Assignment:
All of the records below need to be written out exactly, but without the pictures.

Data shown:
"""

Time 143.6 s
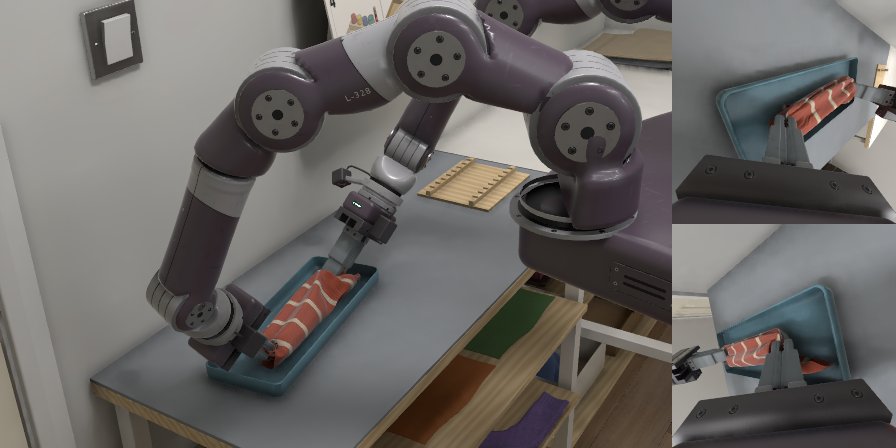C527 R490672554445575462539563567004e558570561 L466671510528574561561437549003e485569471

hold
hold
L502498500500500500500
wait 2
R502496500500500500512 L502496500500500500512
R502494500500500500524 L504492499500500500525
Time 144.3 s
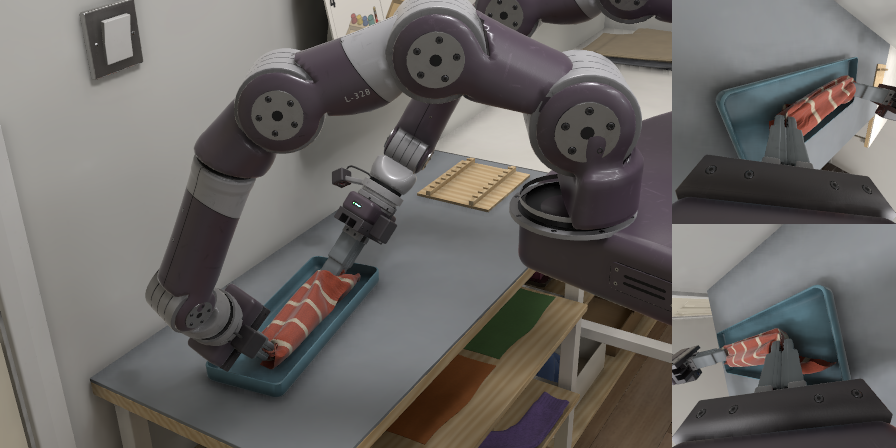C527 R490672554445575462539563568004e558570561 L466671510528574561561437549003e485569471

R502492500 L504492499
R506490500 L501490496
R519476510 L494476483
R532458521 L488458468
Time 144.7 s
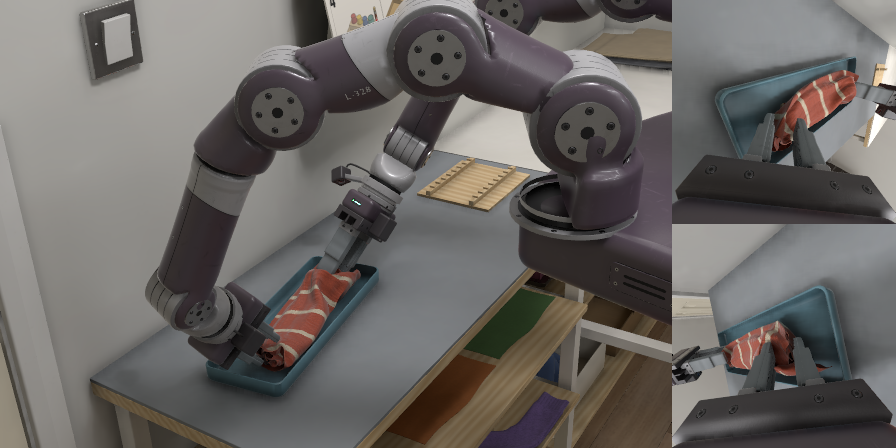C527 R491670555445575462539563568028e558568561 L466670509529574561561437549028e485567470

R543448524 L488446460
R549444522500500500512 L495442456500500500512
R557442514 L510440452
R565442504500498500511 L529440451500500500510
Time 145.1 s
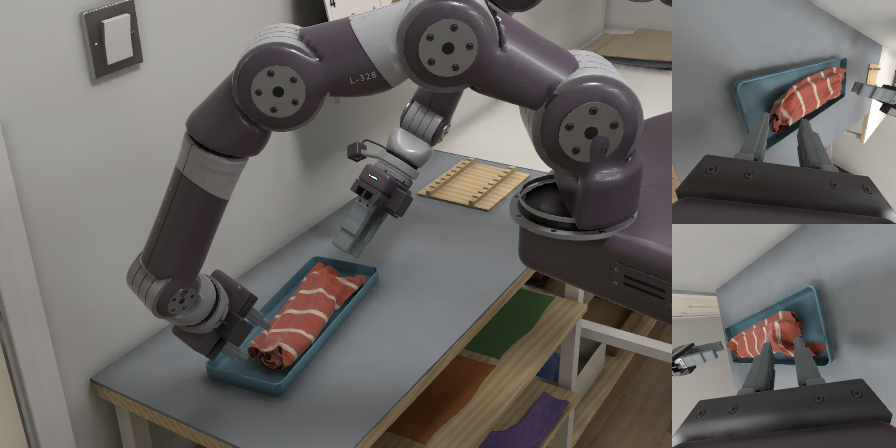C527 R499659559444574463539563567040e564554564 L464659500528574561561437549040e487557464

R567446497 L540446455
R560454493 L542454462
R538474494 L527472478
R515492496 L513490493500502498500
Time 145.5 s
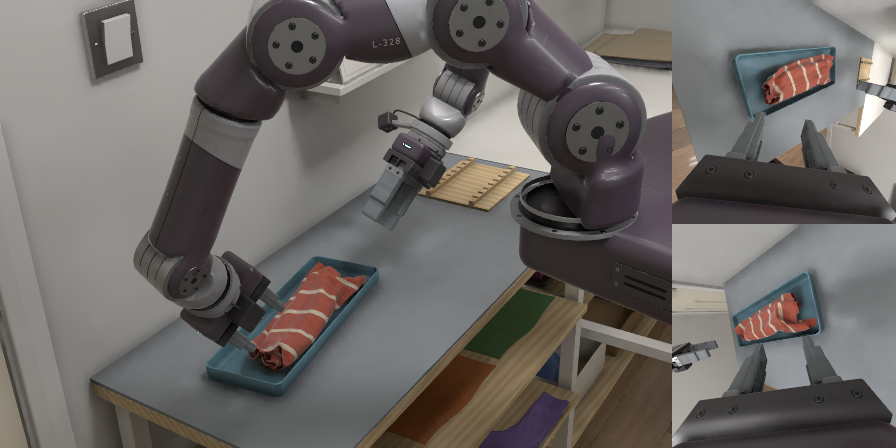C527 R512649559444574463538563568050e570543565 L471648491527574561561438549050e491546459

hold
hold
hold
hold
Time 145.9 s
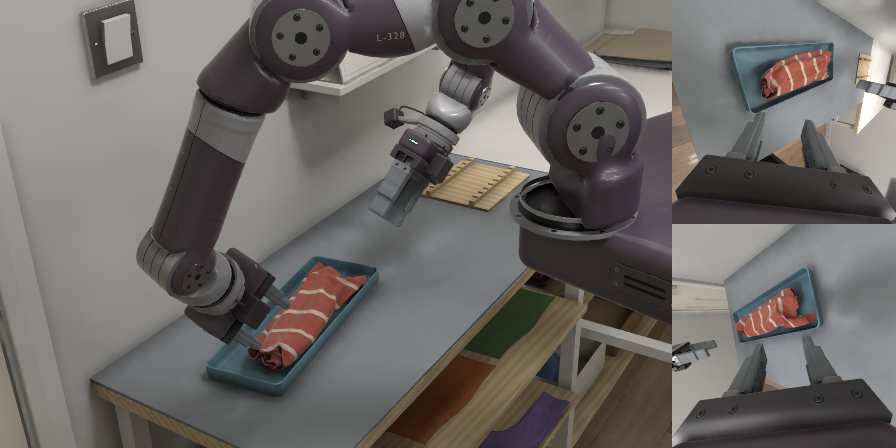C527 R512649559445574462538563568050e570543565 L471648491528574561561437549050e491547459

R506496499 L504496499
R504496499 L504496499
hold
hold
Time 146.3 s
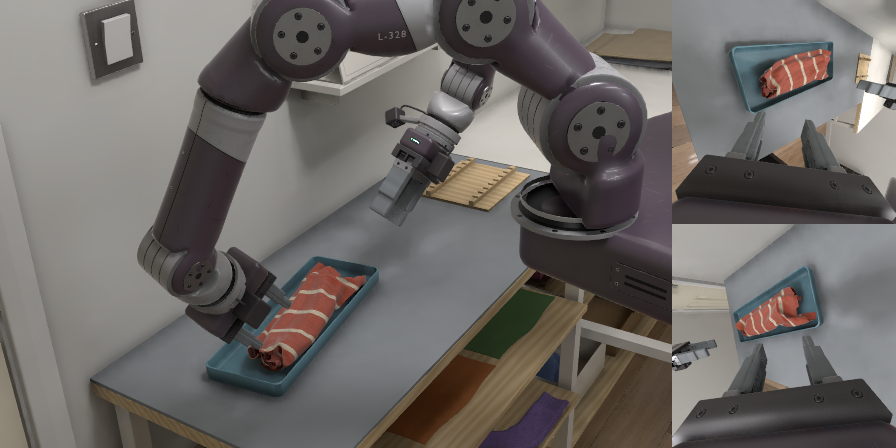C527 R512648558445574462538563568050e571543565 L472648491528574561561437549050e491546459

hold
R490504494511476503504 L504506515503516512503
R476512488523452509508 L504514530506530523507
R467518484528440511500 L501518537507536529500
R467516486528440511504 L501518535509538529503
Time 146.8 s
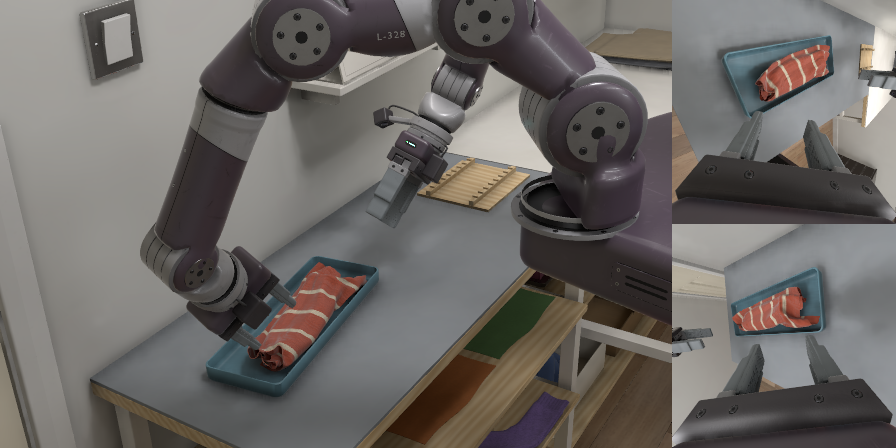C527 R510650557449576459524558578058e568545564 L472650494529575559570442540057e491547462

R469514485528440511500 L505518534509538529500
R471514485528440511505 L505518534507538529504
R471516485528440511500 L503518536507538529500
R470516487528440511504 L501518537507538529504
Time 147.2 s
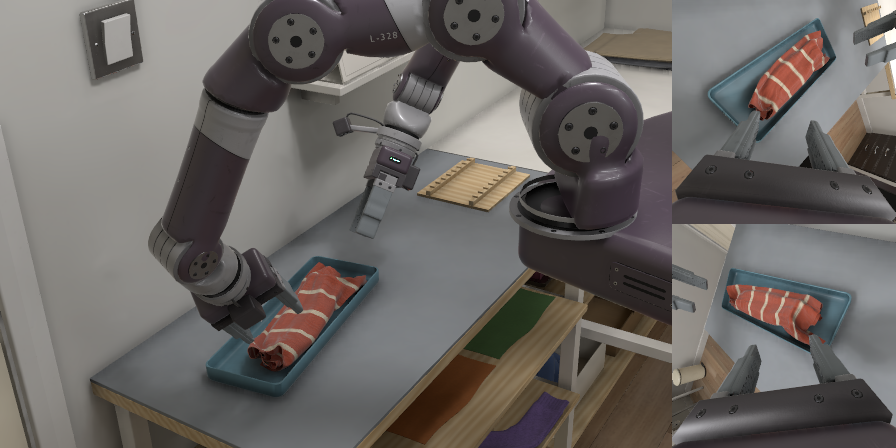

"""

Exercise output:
Time 143.6 s
C527 R490672554445575462539563567004e558570561 L466671510528574561561437549003e485569471

hold
hold
L502498500500500500500
wait 2
R502496500500500500512 L502496500500500500512
R502494500500500500524 L504492499500500500525
Time 144.3 s
C527 R490672554445575462539563568004e558570561 L466671510528574561561437549003e485569471

R502492500 L504492499
R506490500 L501490496
R519476510 L494476483
R532458521 L488458468
Time 144.7 s
C527 R491670555445575462539563568028e558568561 L466670509529574561561437549028e485567470

R543448524 L488446460
R549444522500500500512 L495442456500500500512
R557442514 L510440452
R565442504500498500511 L529440451500500500510
Time 145.1 s
C527 R499659559444574463539563567040e564554564 L464659500528574561561437549040e487557464

R567446497 L540446455
R560454493 L542454462
R538474494 L527472478
R515492496 L513490493500502498500
Time 145.5 s
C527 R512649559444574463538563568050e570543565 L471648491527574561561438549050e491546459

hold
hold
hold
hold
Time 145.9 s
C527 R512649559445574462538563568050e570543565 L471648491528574561561437549050e491547459

R506496499 L504496499
R504496499 L504496499
hold
hold
Time 146.3 s
C527 R512648558445574462538563568050e571543565 L472648491528574561561437549050e491546459

hold
R490504494511476503504 L504506515503516512503
R476512488523452509508 L504514530506530523507
R467518484528440511500 L501518537507536529500
R467516486528440511504 L501518535509538529503
Time 146.8 s
C527 R510650557449576459524558578058e568545564 L472650494529575559570442540057e491547462

R469514485528440511500 L505518534509538529500
R471514485528440511505 L505518534507538529504
R471516485528440511500 L503518536507538529500
R470516487528440511504 L501518537507538529504
Time 147.2 s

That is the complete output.